Posthumous execution
Posthumous execution is the ritual execution of an already dead body.Examples include:
- Pope
Formosus (died 896), whose body
was exhumed by his successor, Pope
Stephen VII, dressed in papal vestments and seated on a throne to undergo
a "trial", later known as the Cadaver Synod or the Synod Horrenda.
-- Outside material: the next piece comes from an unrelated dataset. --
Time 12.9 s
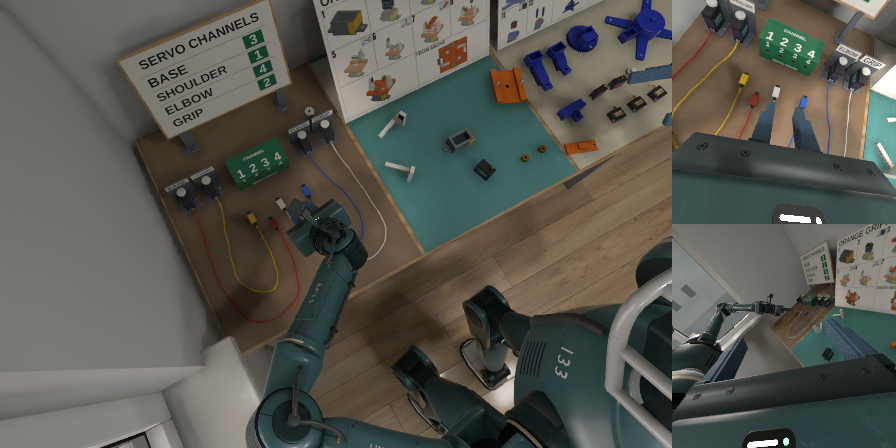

Found guilty, the body was stripped, three fingers from its right hand cut off,
and the corpse thrown into the Tiber.
- John
Wyclif (1328 - 1384),
who was burned as a heretic
12 years after he died.
- Vlad
the Impaler (1431 - 1476),
who was beheaded following his assassination.
- King
Richard III of England (1452
- 1485), who was hanged by his
successor King
Henry VII following his death at the Battle
of Bosworth Field. His body was further desecrated following the dissolution
of the monasteries and, according to legend, cast into the River
Soar.
- Pietro
Martire Vermigli (1500 - 1562),
who was burned as a heretic following his death.
- Oliver
Cromwell (1599 - 1658),
English
Civil War Puritan leader,
whose body was exhumed by King Charles
II of England and hanged at Tyburn,
before being thrown, minus its head, into a common pit. The head was finally buried
in 1960.
- François Duvalier (1907 - 1971), Haitian dictator, whose body was exhumed and ritually beaten to 'death' in 1986.